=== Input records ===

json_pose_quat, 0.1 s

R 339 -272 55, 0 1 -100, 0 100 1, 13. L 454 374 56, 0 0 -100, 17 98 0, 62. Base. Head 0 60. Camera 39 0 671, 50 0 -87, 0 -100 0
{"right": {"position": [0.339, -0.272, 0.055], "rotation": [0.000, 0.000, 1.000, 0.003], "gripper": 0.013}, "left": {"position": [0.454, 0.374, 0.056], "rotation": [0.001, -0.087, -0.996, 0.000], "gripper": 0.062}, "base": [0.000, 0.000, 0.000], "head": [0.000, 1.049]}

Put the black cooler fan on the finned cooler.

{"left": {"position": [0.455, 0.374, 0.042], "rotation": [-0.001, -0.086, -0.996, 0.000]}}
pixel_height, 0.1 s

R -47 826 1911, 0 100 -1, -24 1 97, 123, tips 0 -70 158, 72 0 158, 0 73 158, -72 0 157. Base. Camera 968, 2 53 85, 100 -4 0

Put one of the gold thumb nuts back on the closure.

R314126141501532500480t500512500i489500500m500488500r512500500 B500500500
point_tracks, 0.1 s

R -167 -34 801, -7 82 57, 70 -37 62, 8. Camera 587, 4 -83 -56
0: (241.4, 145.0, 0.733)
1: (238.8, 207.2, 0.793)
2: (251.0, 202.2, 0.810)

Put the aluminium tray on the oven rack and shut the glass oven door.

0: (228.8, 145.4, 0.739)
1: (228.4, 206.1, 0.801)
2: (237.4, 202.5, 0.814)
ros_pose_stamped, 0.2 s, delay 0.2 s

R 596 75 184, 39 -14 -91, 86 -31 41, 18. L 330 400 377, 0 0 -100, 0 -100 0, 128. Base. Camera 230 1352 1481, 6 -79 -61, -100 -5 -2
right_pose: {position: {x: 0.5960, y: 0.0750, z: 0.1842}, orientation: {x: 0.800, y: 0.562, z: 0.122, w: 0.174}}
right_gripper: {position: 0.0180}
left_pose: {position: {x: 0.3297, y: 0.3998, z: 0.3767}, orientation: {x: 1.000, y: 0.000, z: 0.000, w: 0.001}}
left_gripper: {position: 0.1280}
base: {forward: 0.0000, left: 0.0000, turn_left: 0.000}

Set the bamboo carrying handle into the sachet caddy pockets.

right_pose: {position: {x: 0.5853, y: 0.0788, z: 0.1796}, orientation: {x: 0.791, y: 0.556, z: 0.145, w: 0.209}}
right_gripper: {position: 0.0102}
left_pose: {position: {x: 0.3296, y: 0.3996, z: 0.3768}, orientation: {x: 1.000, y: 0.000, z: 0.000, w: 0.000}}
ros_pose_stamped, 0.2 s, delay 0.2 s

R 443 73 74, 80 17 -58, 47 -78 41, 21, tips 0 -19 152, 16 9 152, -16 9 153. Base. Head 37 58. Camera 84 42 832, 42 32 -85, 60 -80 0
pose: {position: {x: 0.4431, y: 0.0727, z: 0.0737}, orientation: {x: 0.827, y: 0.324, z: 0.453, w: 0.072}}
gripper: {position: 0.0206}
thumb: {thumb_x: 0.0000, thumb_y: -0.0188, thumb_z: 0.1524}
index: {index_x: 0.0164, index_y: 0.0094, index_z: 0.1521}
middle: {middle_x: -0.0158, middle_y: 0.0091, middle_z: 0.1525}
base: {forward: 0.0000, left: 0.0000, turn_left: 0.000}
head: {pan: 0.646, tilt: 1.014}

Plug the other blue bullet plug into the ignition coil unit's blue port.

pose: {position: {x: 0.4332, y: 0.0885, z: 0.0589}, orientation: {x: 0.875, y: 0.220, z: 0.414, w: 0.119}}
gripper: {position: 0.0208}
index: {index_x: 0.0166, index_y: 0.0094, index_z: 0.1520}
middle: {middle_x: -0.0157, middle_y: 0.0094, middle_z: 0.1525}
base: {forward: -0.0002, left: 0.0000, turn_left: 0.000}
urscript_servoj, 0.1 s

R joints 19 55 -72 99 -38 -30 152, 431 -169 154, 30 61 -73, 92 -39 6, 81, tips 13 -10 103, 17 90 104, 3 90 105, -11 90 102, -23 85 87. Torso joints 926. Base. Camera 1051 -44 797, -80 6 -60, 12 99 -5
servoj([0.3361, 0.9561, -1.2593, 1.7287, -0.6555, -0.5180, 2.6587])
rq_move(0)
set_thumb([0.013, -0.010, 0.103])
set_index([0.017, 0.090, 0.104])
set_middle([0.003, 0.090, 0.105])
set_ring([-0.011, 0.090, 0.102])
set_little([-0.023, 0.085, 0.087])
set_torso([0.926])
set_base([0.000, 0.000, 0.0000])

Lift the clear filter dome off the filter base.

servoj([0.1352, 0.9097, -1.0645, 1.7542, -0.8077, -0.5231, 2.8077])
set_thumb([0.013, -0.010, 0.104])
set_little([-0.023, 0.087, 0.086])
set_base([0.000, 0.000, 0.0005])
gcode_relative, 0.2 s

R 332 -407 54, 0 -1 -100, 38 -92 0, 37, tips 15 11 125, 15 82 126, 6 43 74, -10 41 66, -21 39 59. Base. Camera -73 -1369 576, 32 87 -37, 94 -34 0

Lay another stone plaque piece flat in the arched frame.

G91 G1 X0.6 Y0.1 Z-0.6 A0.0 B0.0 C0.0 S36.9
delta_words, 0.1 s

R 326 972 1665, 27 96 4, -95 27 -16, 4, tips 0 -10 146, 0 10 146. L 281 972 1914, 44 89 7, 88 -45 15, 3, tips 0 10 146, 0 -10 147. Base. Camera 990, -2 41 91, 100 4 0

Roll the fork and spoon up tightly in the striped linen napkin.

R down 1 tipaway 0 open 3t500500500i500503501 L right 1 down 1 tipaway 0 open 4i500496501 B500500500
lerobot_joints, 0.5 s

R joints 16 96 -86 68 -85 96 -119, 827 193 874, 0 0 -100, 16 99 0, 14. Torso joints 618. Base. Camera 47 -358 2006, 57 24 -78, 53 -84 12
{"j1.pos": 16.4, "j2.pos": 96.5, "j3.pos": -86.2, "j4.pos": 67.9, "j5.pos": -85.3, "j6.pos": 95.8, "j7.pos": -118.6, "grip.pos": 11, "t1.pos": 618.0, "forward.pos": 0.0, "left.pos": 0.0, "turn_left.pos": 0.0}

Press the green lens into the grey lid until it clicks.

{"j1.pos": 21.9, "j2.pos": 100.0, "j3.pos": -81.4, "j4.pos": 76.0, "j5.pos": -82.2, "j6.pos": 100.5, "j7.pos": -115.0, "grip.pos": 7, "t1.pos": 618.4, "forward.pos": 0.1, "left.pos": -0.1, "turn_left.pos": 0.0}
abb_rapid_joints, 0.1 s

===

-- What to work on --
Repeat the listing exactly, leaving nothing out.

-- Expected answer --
json_pose_quat, 0.1 s

R 339 -272 55, 0 1 -100, 0 100 1, 13. L 454 374 56, 0 0 -100, 17 98 0, 62. Base. Head 0 60. Camera 39 0 671, 50 0 -87, 0 -100 0
{"right": {"position": [0.339, -0.272, 0.055], "rotation": [0.000, 0.000, 1.000, 0.003], "gripper": 0.013}, "left": {"position": [0.454, 0.374, 0.056], "rotation": [0.001, -0.087, -0.996, 0.000], "gripper": 0.062}, "base": [0.000, 0.000, 0.000], "head": [0.000, 1.049]}

Put the black cooler fan on the finned cooler.

{"left": {"position": [0.455, 0.374, 0.042], "rotation": [-0.001, -0.086, -0.996, 0.000]}}
pixel_height, 0.1 s

R -47 826 1911, 0 100 -1, -24 1 97, 123, tips 0 -70 158, 72 0 158, 0 73 158, -72 0 157. Base. Camera 968, 2 53 85, 100 -4 0

Put one of the gold thumb nuts back on the closure.

R314126141501532500480t500512500i489500500m500488500r512500500 B500500500
point_tracks, 0.1 s

R -167 -34 801, -7 82 57, 70 -37 62, 8. Camera 587, 4 -83 -56
0: (241.4, 145.0, 0.733)
1: (238.8, 207.2, 0.793)
2: (251.0, 202.2, 0.810)

Put the aluminium tray on the oven rack and shut the glass oven door.

0: (228.8, 145.4, 0.739)
1: (228.4, 206.1, 0.801)
2: (237.4, 202.5, 0.814)
ros_pose_stamped, 0.2 s, delay 0.2 s

R 596 75 184, 39 -14 -91, 86 -31 41, 18. L 330 400 377, 0 0 -100, 0 -100 0, 128. Base. Camera 230 1352 1481, 6 -79 -61, -100 -5 -2
right_pose: {position: {x: 0.5960, y: 0.0750, z: 0.1842}, orientation: {x: 0.800, y: 0.562, z: 0.122, w: 0.174}}
right_gripper: {position: 0.0180}
left_pose: {position: {x: 0.3297, y: 0.3998, z: 0.3767}, orientation: {x: 1.000, y: 0.000, z: 0.000, w: 0.001}}
left_gripper: {position: 0.1280}
base: {forward: 0.0000, left: 0.0000, turn_left: 0.000}

Set the bamboo carrying handle into the sachet caddy pockets.

right_pose: {position: {x: 0.5853, y: 0.0788, z: 0.1796}, orientation: {x: 0.791, y: 0.556, z: 0.145, w: 0.209}}
right_gripper: {position: 0.0102}
left_pose: {position: {x: 0.3296, y: 0.3996, z: 0.3768}, orientation: {x: 1.000, y: 0.000, z: 0.000, w: 0.000}}
ros_pose_stamped, 0.2 s, delay 0.2 s

R 443 73 74, 80 17 -58, 47 -78 41, 21, tips 0 -19 152, 16 9 152, -16 9 153. Base. Head 37 58. Camera 84 42 832, 42 32 -85, 60 -80 0
pose: {position: {x: 0.4431, y: 0.0727, z: 0.0737}, orientation: {x: 0.827, y: 0.324, z: 0.453, w: 0.072}}
gripper: {position: 0.0206}
thumb: {thumb_x: 0.0000, thumb_y: -0.0188, thumb_z: 0.1524}
index: {index_x: 0.0164, index_y: 0.0094, index_z: 0.1521}
middle: {middle_x: -0.0158, middle_y: 0.0091, middle_z: 0.1525}
base: {forward: 0.0000, left: 0.0000, turn_left: 0.000}
head: {pan: 0.646, tilt: 1.014}

Plug the other blue bullet plug into the ignition coil unit's blue port.

pose: {position: {x: 0.4332, y: 0.0885, z: 0.0589}, orientation: {x: 0.875, y: 0.220, z: 0.414, w: 0.119}}
gripper: {position: 0.0208}
index: {index_x: 0.0166, index_y: 0.0094, index_z: 0.1520}
middle: {middle_x: -0.0157, middle_y: 0.0094, middle_z: 0.1525}
base: {forward: -0.0002, left: 0.0000, turn_left: 0.000}
urscript_servoj, 0.1 s

R joints 19 55 -72 99 -38 -30 152, 431 -169 154, 30 61 -73, 92 -39 6, 81, tips 13 -10 103, 17 90 104, 3 90 105, -11 90 102, -23 85 87. Torso joints 926. Base. Camera 1051 -44 797, -80 6 -60, 12 99 -5
servoj([0.3361, 0.9561, -1.2593, 1.7287, -0.6555, -0.5180, 2.6587])
rq_move(0)
set_thumb([0.013, -0.010, 0.103])
set_index([0.017, 0.090, 0.104])
set_middle([0.003, 0.090, 0.105])
set_ring([-0.011, 0.090, 0.102])
set_little([-0.023, 0.085, 0.087])
set_torso([0.926])
set_base([0.000, 0.000, 0.0000])

Lift the clear filter dome off the filter base.

servoj([0.1352, 0.9097, -1.0645, 1.7542, -0.8077, -0.5231, 2.8077])
set_thumb([0.013, -0.010, 0.104])
set_little([-0.023, 0.087, 0.086])
set_base([0.000, 0.000, 0.0005])
gcode_relative, 0.2 s

R 332 -407 54, 0 -1 -100, 38 -92 0, 37, tips 15 11 125, 15 82 126, 6 43 74, -10 41 66, -21 39 59. Base. Camera -73 -1369 576, 32 87 -37, 94 -34 0

Lay another stone plaque piece flat in the arched frame.

G91 G1 X0.6 Y0.1 Z-0.6 A0.0 B0.0 C0.0 S36.9
delta_words, 0.1 s

R 326 972 1665, 27 96 4, -95 27 -16, 4, tips 0 -10 146, 0 10 146. L 281 972 1914, 44 89 7, 88 -45 15, 3, tips 0 10 146, 0 -10 147. Base. Camera 990, -2 41 91, 100 4 0

Roll the fork and spoon up tightly in the striped linen napkin.

R down 1 tipaway 0 open 3t500500500i500503501 L right 1 down 1 tipaway 0 open 4i500496501 B500500500
lerobot_joints, 0.5 s

R joints 16 96 -86 68 -85 96 -119, 827 193 874, 0 0 -100, 16 99 0, 14. Torso joints 618. Base. Camera 47 -358 2006, 57 24 -78, 53 -84 12
{"j1.pos": 16.4, "j2.pos": 96.5, "j3.pos": -86.2, "j4.pos": 67.9, "j5.pos": -85.3, "j6.pos": 95.8, "j7.pos": -118.6, "grip.pos": 11, "t1.pos": 618.0, "forward.pos": 0.0, "left.pos": 0.0, "turn_left.pos": 0.0}

Press the green lens into the grey lid until it clicks.

{"j1.pos": 21.9, "j2.pos": 100.0, "j3.pos": -81.4, "j4.pos": 76.0, "j5.pos": -82.2, "j6.pos": 100.5, "j7.pos": -115.0, "grip.pos": 7, "t1.pos": 618.4, "forward.pos": 0.1, "left.pos": -0.1, "turn_left.pos": 0.0}
abb_rapid_joints, 0.1 s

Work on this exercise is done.